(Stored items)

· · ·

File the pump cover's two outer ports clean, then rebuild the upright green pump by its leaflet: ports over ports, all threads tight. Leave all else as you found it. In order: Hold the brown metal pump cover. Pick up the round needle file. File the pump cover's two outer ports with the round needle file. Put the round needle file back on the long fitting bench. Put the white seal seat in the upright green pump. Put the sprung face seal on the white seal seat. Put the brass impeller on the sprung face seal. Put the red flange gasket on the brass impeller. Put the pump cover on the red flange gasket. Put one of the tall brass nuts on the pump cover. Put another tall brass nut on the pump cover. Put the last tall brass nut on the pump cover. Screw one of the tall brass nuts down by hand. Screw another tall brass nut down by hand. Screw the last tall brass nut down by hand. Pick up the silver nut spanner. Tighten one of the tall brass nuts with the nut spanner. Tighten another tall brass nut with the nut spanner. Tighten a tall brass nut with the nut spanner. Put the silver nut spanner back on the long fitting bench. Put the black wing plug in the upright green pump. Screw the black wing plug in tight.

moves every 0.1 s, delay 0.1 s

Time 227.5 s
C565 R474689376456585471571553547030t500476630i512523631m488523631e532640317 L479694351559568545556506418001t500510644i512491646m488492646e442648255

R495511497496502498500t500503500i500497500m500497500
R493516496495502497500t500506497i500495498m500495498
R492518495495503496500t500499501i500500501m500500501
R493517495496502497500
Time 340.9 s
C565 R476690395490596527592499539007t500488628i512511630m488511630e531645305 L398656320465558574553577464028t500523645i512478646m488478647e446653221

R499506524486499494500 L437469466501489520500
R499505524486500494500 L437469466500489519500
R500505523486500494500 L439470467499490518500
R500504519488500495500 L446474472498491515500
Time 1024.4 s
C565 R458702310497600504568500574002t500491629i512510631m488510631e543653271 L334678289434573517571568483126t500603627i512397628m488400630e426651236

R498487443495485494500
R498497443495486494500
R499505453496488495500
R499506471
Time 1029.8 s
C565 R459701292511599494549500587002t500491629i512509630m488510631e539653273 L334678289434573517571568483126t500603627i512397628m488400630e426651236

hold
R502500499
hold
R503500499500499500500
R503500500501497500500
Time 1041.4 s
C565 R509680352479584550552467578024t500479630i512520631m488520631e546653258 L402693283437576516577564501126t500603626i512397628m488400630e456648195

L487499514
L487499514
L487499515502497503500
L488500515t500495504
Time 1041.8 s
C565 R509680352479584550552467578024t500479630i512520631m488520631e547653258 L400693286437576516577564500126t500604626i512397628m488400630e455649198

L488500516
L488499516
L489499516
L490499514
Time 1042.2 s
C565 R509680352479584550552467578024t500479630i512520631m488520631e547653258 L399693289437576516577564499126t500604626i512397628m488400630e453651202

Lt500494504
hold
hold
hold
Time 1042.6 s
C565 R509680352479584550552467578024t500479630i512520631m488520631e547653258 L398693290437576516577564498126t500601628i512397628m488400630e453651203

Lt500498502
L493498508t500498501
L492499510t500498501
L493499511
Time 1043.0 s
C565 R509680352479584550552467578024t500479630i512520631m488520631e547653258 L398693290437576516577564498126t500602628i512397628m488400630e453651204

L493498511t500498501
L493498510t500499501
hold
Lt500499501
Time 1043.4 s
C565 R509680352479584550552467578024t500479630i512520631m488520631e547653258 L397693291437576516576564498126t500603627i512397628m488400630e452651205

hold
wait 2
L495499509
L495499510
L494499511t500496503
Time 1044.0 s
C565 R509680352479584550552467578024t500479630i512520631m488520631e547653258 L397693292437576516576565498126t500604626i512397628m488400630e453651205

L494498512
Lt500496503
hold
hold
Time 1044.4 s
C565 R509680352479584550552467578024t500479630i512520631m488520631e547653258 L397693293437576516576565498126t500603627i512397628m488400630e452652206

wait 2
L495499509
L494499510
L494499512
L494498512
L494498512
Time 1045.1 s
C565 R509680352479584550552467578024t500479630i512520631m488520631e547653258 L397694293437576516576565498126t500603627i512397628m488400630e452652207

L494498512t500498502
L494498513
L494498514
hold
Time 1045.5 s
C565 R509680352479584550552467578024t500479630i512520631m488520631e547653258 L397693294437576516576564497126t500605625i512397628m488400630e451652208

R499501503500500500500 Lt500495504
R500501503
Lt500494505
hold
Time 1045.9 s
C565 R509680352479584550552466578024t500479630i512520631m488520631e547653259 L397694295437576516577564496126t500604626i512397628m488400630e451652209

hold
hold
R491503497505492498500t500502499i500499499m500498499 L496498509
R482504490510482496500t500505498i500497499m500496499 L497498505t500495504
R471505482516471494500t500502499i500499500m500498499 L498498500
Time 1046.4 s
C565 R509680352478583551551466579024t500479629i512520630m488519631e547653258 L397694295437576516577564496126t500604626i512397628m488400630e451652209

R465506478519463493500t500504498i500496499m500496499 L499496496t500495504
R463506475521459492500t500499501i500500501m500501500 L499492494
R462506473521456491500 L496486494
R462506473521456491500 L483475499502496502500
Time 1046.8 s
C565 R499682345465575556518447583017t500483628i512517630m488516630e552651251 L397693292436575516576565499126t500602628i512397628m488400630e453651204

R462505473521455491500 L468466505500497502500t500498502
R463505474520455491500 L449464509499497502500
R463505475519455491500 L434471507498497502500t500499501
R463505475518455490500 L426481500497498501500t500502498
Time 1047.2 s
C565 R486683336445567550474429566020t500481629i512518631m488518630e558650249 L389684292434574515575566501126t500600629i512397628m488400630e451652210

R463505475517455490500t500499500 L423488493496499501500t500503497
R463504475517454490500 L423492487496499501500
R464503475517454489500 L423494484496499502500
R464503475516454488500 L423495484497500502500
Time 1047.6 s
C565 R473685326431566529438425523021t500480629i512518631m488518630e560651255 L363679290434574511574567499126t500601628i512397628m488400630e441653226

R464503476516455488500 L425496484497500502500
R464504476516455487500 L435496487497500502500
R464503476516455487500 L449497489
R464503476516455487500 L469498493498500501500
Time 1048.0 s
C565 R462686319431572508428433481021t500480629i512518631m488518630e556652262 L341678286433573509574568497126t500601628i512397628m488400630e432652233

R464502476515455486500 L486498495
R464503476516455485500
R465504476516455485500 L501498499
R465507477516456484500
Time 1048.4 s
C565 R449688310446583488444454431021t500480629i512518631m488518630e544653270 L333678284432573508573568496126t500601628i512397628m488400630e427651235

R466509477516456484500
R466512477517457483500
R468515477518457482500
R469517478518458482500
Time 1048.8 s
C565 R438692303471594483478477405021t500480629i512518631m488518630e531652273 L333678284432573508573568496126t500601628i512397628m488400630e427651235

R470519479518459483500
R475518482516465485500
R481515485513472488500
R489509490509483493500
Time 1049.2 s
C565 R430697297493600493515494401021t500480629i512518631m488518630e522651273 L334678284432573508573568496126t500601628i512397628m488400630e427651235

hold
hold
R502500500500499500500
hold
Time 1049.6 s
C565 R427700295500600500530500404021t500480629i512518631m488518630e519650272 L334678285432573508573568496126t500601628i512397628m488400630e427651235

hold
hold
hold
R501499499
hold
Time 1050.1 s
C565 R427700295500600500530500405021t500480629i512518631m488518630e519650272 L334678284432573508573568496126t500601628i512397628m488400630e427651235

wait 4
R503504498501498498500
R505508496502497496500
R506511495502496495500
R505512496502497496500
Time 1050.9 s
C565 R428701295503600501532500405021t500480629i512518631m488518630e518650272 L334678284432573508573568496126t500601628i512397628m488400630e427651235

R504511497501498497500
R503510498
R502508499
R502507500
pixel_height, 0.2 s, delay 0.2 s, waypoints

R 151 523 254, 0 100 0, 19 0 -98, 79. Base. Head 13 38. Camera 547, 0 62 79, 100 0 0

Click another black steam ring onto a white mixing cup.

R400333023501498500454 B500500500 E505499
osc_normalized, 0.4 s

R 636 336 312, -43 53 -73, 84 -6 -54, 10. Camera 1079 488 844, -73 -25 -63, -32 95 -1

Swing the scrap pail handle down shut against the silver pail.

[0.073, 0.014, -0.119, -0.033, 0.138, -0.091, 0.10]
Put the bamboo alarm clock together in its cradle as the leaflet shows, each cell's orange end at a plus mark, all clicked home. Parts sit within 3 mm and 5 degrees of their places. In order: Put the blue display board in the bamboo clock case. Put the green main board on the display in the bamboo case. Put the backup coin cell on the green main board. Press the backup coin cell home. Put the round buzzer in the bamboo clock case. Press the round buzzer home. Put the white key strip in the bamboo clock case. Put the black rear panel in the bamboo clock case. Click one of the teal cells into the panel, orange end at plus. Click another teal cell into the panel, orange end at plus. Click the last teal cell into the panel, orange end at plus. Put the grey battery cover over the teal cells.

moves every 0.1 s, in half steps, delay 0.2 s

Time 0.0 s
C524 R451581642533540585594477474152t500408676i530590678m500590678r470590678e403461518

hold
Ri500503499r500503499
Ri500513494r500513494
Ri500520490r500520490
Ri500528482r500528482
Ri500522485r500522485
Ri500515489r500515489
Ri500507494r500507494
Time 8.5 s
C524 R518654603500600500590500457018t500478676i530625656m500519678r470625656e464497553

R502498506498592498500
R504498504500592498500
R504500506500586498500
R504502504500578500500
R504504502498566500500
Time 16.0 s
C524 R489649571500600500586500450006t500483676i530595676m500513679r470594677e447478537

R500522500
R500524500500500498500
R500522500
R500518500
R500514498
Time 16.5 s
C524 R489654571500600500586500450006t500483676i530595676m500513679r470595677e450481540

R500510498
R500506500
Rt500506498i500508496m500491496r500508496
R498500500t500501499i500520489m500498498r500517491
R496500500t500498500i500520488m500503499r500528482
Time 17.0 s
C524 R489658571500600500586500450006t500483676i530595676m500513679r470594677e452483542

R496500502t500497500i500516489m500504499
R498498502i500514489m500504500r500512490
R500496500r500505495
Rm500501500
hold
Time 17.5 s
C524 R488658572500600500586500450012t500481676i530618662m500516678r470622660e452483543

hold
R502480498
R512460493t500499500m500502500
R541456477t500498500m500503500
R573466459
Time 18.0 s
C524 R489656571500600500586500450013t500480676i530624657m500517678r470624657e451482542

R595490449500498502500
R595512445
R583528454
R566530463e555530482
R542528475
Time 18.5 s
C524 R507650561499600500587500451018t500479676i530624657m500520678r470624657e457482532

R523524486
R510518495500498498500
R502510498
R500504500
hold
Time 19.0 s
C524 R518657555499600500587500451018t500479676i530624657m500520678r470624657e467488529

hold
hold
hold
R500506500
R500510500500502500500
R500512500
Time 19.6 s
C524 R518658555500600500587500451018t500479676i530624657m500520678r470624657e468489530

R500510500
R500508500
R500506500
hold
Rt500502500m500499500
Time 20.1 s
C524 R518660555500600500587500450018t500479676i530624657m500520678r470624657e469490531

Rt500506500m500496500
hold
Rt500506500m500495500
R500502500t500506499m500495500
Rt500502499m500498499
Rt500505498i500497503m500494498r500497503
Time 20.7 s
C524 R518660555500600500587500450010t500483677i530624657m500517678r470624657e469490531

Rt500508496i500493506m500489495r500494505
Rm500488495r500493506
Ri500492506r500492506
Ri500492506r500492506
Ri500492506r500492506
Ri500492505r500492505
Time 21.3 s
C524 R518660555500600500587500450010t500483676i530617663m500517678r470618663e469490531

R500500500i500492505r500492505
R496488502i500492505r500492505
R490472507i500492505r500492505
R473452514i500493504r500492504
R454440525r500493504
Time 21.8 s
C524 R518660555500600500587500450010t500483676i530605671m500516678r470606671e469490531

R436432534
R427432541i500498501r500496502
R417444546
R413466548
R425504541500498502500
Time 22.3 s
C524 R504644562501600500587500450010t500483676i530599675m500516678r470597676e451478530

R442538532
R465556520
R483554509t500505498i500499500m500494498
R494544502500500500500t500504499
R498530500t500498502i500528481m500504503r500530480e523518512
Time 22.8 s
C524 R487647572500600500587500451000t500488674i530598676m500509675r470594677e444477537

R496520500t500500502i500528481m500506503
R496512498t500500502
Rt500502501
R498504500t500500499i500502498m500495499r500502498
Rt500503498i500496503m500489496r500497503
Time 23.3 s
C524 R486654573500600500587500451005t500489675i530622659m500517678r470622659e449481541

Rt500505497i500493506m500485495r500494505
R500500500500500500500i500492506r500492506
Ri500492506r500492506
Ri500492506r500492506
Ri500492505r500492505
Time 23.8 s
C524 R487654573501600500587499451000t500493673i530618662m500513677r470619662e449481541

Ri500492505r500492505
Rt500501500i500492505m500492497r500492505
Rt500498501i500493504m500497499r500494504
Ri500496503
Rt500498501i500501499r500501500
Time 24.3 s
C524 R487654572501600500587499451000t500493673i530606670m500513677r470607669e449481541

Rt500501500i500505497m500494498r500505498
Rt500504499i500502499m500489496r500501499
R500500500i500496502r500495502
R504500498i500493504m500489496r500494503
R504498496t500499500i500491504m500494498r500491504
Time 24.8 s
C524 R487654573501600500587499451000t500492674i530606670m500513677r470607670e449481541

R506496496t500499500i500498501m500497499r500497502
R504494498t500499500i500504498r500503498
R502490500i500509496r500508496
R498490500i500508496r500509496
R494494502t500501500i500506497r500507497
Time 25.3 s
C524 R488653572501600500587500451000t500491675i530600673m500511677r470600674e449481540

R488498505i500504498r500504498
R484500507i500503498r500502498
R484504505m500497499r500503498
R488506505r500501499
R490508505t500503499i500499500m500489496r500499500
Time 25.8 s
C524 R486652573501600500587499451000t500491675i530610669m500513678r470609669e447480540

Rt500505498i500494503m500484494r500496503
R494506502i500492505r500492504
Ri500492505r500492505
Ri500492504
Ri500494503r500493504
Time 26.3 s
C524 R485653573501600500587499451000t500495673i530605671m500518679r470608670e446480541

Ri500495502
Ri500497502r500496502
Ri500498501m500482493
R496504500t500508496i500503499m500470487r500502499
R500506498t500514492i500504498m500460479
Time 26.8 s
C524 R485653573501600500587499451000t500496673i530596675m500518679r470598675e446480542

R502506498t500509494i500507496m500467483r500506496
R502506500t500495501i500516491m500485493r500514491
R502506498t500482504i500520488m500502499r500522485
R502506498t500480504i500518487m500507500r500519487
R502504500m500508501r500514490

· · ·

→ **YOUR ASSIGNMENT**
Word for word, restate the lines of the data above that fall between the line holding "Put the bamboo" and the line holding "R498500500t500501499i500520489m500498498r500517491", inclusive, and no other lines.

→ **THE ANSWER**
Put the bamboo alarm clock together in its cradle as the leaflet shows, each cell's orange end at a plus mark, all clicked home. Parts sit within 3 mm and 5 degrees of their places. In order: Put the blue display board in the bamboo clock case. Put the green main board on the display in the bamboo case. Put the backup coin cell on the green main board. Press the backup coin cell home. Put the round buzzer in the bamboo clock case. Press the round buzzer home. Put the white key strip in the bamboo clock case. Put the black rear panel in the bamboo clock case. Click one of the teal cells into the panel, orange end at plus. Click another teal cell into the panel, orange end at plus. Click the last teal cell into the panel, orange end at plus. Put the grey battery cover over the teal cells.

moves every 0.1 s, in half steps, delay 0.2 s

Time 0.0 s
C524 R451581642533540585594477474152t500408676i530590678m500590678r470590678e403461518

hold
Ri500503499r500503499
Ri500513494r500513494
Ri500520490r500520490
Ri500528482r500528482
Ri500522485r500522485
Ri500515489r500515489
Ri500507494r500507494
Time 8.5 s
C524 R518654603500600500590500457018t500478676i530625656m500519678r470625656e464497553

R502498506498592498500
R504498504500592498500
R504500506500586498500
R504502504500578500500
R504504502498566500500
Time 16.0 s
C524 R489649571500600500586500450006t500483676i530595676m500513679r470594677e447478537

R500522500
R500524500500500498500
R500522500
R500518500
R500514498
Time 16.5 s
C524 R489654571500600500586500450006t500483676i530595676m500513679r470595677e450481540

R500510498
R500506500
Rt500506498i500508496m500491496r500508496
R498500500t500501499i500520489m500498498r500517491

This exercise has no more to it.